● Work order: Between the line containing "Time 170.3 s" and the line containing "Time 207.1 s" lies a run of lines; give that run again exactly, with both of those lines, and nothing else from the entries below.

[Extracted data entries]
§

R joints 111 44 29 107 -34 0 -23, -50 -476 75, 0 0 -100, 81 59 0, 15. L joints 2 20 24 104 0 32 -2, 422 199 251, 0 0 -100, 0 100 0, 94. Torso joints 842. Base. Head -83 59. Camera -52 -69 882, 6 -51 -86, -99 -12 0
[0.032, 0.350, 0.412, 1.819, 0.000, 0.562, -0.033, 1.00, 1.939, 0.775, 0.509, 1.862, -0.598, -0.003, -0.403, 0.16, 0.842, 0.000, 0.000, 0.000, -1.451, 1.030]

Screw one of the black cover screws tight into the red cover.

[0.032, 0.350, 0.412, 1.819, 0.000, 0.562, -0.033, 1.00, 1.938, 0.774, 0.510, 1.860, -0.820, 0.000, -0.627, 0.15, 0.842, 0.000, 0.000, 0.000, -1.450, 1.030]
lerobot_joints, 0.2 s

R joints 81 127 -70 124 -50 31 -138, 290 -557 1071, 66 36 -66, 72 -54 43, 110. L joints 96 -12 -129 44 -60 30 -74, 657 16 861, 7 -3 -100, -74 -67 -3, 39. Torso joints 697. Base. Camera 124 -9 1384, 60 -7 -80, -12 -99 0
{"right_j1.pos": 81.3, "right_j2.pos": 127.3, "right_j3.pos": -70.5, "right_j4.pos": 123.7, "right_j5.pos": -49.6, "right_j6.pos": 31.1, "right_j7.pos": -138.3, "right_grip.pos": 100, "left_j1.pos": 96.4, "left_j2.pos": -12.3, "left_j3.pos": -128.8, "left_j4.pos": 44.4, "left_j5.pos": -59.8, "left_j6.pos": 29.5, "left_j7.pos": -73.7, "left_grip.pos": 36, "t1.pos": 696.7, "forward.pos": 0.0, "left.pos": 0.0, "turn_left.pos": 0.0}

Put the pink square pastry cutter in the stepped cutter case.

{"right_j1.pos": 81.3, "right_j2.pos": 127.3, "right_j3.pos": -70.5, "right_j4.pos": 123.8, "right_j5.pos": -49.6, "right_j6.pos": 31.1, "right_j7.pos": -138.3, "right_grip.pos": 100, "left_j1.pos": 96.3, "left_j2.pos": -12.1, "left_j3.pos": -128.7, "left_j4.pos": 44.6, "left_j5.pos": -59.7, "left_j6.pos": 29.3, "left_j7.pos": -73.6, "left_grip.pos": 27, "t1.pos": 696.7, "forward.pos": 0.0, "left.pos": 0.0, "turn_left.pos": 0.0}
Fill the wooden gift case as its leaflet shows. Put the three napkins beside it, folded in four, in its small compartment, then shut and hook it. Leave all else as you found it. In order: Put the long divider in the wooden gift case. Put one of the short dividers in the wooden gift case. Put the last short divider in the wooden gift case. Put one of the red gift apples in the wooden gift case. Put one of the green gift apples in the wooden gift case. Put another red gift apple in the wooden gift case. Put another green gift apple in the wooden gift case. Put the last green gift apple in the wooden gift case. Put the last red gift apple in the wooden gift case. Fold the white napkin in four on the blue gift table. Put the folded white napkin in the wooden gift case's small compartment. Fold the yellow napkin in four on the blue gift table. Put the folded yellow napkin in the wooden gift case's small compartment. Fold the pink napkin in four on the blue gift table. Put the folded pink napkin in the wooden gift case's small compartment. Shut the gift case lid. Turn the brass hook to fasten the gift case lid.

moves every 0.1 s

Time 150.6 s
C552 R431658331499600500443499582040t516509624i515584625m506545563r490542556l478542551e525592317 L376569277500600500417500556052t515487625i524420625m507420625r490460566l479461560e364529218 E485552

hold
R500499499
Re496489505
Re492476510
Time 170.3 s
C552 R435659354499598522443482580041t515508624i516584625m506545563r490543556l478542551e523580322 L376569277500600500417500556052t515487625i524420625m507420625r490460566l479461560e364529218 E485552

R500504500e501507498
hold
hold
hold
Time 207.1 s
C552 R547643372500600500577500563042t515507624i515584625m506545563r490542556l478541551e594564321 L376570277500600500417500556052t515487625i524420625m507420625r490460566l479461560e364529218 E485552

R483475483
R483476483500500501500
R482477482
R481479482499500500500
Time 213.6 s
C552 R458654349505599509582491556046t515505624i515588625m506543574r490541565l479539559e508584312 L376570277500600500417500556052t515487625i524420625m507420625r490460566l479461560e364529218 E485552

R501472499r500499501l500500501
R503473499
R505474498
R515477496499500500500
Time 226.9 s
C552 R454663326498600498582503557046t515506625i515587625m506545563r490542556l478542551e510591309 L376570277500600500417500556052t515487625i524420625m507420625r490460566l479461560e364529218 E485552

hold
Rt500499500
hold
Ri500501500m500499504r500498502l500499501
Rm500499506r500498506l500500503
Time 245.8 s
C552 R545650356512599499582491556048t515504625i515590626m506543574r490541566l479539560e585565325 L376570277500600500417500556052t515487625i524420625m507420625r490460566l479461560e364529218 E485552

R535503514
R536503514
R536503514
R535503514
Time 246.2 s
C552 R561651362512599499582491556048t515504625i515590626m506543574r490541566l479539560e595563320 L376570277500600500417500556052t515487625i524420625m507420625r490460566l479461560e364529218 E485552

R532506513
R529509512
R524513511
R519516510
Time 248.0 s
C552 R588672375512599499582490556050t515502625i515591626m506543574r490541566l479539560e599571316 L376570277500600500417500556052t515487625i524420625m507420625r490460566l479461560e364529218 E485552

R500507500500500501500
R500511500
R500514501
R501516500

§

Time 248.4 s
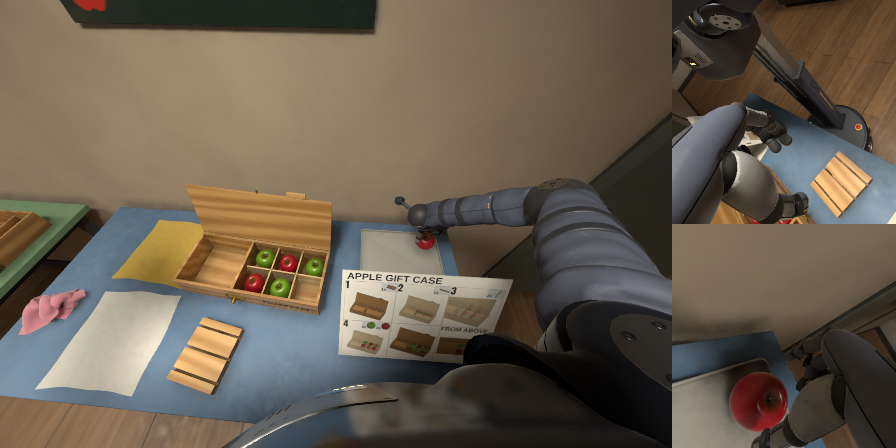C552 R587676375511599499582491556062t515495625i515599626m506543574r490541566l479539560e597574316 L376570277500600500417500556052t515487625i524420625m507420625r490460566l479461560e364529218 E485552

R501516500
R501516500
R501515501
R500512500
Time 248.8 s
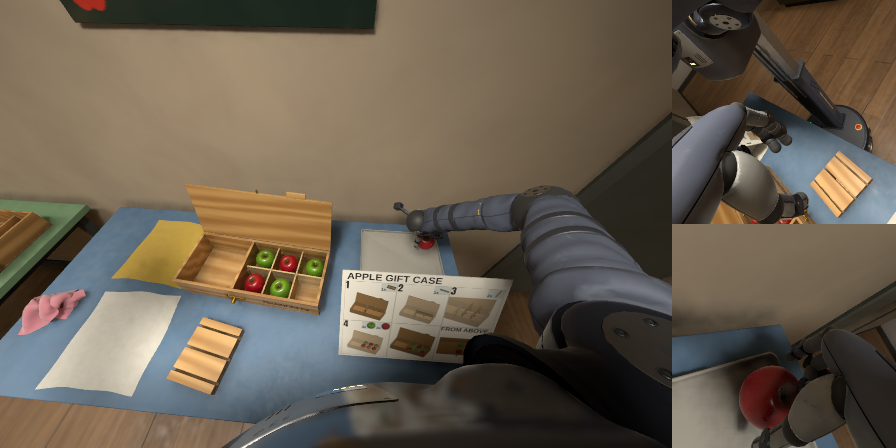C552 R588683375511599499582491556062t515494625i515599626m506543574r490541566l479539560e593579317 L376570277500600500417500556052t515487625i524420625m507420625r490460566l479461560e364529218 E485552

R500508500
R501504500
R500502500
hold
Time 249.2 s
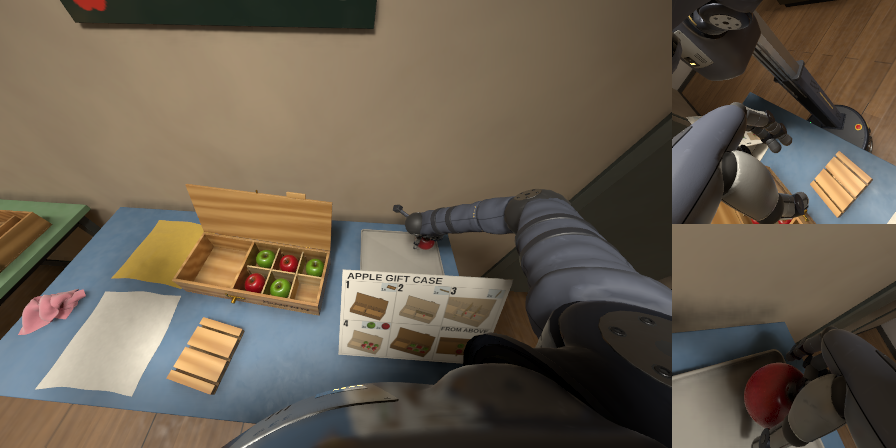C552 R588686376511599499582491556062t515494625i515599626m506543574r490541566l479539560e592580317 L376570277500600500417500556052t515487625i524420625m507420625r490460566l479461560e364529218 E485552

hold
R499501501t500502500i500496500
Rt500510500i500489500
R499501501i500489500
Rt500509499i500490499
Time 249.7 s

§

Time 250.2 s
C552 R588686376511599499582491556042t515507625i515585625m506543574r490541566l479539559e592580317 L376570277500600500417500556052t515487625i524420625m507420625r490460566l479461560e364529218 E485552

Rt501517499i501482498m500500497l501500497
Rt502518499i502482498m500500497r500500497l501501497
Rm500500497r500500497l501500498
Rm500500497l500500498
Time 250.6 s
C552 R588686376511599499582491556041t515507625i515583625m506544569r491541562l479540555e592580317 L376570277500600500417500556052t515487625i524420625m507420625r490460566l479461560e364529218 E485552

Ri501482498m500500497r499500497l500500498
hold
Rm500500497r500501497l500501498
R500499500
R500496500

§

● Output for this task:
Time 170.3 s
C552 R435659354499598522443482580041t515508624i516584625m506545563r490543556l478542551e523580322 L376569277500600500417500556052t515487625i524420625m507420625r490460566l479461560e364529218 E485552

R500504500e501507498
hold
hold
hold
Time 207.1 s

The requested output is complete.